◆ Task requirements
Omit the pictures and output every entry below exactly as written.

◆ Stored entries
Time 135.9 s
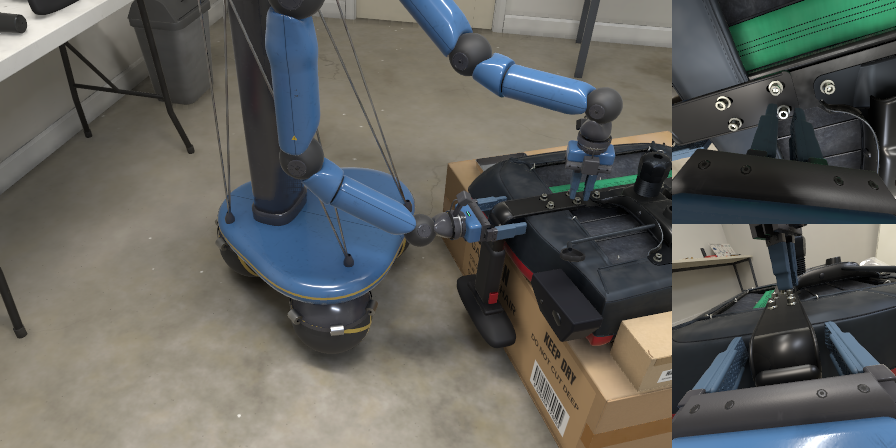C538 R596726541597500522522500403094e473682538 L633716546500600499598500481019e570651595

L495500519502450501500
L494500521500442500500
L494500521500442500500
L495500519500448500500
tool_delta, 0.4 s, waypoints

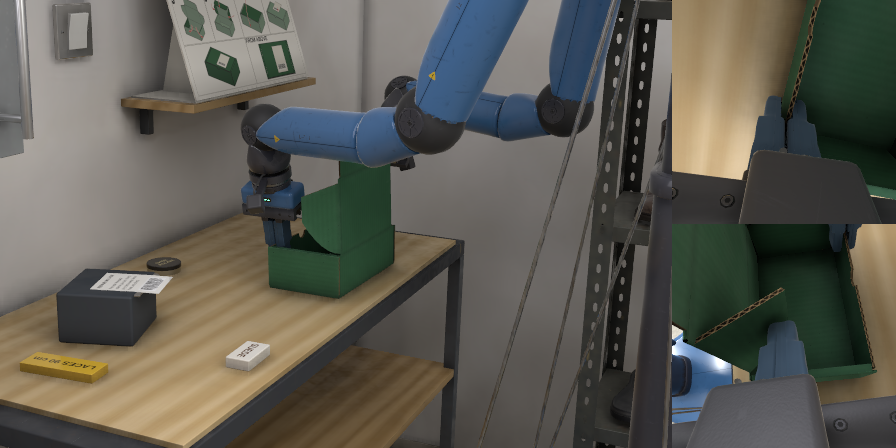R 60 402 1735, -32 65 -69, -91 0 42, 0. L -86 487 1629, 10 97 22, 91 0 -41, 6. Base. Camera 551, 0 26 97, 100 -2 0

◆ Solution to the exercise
Time 135.9 s
C538 R596726541597500522522500403094e473682538 L633716546500600499598500481019e570651595

L495500519502450501500
L494500521500442500500
L494500521500442500500
L495500519500448500500
tool_delta, 0.4 s, waypoints

R 60 402 1735, -32 65 -69, -91 0 42, 0. L -86 487 1629, 10 97 22, 91 0 -41, 6. Base. Camera 551, 0 26 97, 100 -2 0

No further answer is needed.